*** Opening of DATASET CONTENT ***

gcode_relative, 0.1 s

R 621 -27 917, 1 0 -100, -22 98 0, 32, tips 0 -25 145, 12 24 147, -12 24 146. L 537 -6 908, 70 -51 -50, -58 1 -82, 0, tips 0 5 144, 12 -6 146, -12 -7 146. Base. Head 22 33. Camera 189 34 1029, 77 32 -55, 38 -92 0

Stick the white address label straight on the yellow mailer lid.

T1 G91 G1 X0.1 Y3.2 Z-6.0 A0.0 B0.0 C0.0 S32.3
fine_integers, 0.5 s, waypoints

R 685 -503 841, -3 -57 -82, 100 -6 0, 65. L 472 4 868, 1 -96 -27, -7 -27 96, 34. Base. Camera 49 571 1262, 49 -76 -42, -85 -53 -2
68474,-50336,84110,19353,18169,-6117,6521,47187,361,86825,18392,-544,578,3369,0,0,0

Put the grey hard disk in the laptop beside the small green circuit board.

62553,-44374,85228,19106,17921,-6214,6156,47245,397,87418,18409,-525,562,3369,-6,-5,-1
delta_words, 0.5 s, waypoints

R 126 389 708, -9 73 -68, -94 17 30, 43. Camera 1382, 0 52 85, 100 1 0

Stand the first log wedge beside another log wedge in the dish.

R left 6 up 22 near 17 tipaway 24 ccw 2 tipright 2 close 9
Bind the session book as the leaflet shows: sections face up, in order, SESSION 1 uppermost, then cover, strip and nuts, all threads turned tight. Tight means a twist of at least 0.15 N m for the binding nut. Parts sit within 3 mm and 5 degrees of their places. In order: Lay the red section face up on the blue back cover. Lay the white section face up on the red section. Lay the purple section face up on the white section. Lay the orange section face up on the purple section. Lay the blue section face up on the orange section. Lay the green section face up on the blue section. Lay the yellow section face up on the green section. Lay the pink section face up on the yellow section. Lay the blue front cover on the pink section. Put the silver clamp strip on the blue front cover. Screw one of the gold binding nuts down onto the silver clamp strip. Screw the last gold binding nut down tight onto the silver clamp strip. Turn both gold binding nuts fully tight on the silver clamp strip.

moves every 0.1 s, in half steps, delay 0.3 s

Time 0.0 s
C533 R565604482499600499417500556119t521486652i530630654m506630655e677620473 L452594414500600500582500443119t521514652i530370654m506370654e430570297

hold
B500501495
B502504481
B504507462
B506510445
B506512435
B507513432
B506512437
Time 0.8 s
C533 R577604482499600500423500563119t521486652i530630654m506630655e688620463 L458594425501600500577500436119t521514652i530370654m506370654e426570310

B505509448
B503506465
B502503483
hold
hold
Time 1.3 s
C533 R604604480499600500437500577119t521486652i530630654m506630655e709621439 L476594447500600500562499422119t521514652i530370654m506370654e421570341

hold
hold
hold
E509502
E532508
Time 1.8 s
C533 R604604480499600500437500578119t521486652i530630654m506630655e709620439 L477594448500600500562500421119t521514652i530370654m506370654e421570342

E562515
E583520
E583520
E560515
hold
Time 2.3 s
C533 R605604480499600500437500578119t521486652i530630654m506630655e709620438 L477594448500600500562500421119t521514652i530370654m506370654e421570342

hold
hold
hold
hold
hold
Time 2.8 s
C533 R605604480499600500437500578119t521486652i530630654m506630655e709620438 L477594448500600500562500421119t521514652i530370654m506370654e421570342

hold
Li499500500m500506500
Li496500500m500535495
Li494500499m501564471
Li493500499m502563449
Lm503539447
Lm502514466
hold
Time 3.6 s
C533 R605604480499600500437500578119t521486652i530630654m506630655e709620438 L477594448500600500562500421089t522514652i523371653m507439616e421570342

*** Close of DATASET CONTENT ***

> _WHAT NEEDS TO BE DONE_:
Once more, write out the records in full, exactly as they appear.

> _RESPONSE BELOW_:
gcode_relative, 0.1 s

R 621 -27 917, 1 0 -100, -22 98 0, 32, tips 0 -25 145, 12 24 147, -12 24 146. L 537 -6 908, 70 -51 -50, -58 1 -82, 0, tips 0 5 144, 12 -6 146, -12 -7 146. Base. Head 22 33. Camera 189 34 1029, 77 32 -55, 38 -92 0

Stick the white address label straight on the yellow mailer lid.

T1 G91 G1 X0.1 Y3.2 Z-6.0 A0.0 B0.0 C0.0 S32.3
fine_integers, 0.5 s, waypoints

R 685 -503 841, -3 -57 -82, 100 -6 0, 65. L 472 4 868, 1 -96 -27, -7 -27 96, 34. Base. Camera 49 571 1262, 49 -76 -42, -85 -53 -2
68474,-50336,84110,19353,18169,-6117,6521,47187,361,86825,18392,-544,578,3369,0,0,0

Put the grey hard disk in the laptop beside the small green circuit board.

62553,-44374,85228,19106,17921,-6214,6156,47245,397,87418,18409,-525,562,3369,-6,-5,-1
delta_words, 0.5 s, waypoints

R 126 389 708, -9 73 -68, -94 17 30, 43. Camera 1382, 0 52 85, 100 1 0

Stand the first log wedge beside another log wedge in the dish.

R left 6 up 22 near 17 tipaway 24 ccw 2 tipright 2 close 9
Bind the session book as the leaflet shows: sections face up, in order, SESSION 1 uppermost, then cover, strip and nuts, all threads turned tight. Tight means a twist of at least 0.15 N m for the binding nut. Parts sit within 3 mm and 5 degrees of their places. In order: Lay the red section face up on the blue back cover. Lay the white section face up on the red section. Lay the purple section face up on the white section. Lay the orange section face up on the purple section. Lay the blue section face up on the orange section. Lay the green section face up on the blue section. Lay the yellow section face up on the green section. Lay the pink section face up on the yellow section. Lay the blue front cover on the pink section. Put the silver clamp strip on the blue front cover. Screw one of the gold binding nuts down onto the silver clamp strip. Screw the last gold binding nut down tight onto the silver clamp strip. Turn both gold binding nuts fully tight on the silver clamp strip.

moves every 0.1 s, in half steps, delay 0.3 s

Time 0.0 s
C533 R565604482499600499417500556119t521486652i530630654m506630655e677620473 L452594414500600500582500443119t521514652i530370654m506370654e430570297

hold
B500501495
B502504481
B504507462
B506510445
B506512435
B507513432
B506512437
Time 0.8 s
C533 R577604482499600500423500563119t521486652i530630654m506630655e688620463 L458594425501600500577500436119t521514652i530370654m506370654e426570310

B505509448
B503506465
B502503483
hold
hold
Time 1.3 s
C533 R604604480499600500437500577119t521486652i530630654m506630655e709621439 L476594447500600500562499422119t521514652i530370654m506370654e421570341

hold
hold
hold
E509502
E532508
Time 1.8 s
C533 R604604480499600500437500578119t521486652i530630654m506630655e709620439 L477594448500600500562500421119t521514652i530370654m506370654e421570342

E562515
E583520
E583520
E560515
hold
Time 2.3 s
C533 R605604480499600500437500578119t521486652i530630654m506630655e709620438 L477594448500600500562500421119t521514652i530370654m506370654e421570342

hold
hold
hold
hold
hold
Time 2.8 s
C533 R605604480499600500437500578119t521486652i530630654m506630655e709620438 L477594448500600500562500421119t521514652i530370654m506370654e421570342

hold
Li499500500m500506500
Li496500500m500535495
Li494500499m501564471
Li493500499m502563449
Lm503539447
Lm502514466
hold
Time 3.6 s
C533 R605604480499600500437500578119t521486652i530630654m506630655e709620438 L477594448500600500562500421089t522514652i523371653m507439616e421570342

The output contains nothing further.